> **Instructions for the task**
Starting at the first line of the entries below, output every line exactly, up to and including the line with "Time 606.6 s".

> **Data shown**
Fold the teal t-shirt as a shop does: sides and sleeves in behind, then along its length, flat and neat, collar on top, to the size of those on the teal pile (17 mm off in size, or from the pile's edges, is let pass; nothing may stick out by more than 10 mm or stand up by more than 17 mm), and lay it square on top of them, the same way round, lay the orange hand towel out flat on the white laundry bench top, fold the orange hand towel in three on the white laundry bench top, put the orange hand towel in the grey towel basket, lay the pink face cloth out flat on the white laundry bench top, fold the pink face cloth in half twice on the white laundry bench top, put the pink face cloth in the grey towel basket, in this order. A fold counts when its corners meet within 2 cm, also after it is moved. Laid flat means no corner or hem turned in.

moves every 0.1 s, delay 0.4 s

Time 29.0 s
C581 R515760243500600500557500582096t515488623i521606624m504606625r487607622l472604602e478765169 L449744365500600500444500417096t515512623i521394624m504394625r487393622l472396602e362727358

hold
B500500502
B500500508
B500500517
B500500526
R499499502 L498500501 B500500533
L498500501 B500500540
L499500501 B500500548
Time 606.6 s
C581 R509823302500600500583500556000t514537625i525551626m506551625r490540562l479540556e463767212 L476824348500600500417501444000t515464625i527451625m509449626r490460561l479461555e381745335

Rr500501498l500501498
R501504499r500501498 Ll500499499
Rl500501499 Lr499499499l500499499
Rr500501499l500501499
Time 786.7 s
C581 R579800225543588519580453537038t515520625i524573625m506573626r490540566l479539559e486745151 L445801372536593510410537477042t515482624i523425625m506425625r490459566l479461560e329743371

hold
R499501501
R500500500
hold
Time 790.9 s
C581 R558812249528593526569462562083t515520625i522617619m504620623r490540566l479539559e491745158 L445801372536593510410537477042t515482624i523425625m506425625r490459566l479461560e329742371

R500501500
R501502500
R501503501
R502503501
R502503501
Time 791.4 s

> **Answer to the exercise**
Fold the teal t-shirt as a shop does: sides and sleeves in behind, then along its length, flat and neat, collar on top, to the size of those on the teal pile (17 mm off in size, or from the pile's edges, is let pass; nothing may stick out by more than 10 mm or stand up by more than 17 mm), and lay it square on top of them, the same way round, lay the orange hand towel out flat on the white laundry bench top, fold the orange hand towel in three on the white laundry bench top, put the orange hand towel in the grey towel basket, lay the pink face cloth out flat on the white laundry bench top, fold the pink face cloth in half twice on the white laundry bench top, put the pink face cloth in the grey towel basket, in this order. A fold counts when its corners meet within 2 cm, also after it is moved. Laid flat means no corner or hem turned in.

moves every 0.1 s, delay 0.4 s

Time 29.0 s
C581 R515760243500600500557500582096t515488623i521606624m504606625r487607622l472604602e478765169 L449744365500600500444500417096t515512623i521394624m504394625r487393622l472396602e362727358

hold
B500500502
B500500508
B500500517
B500500526
R499499502 L498500501 B500500533
L498500501 B500500540
L499500501 B500500548
Time 606.6 s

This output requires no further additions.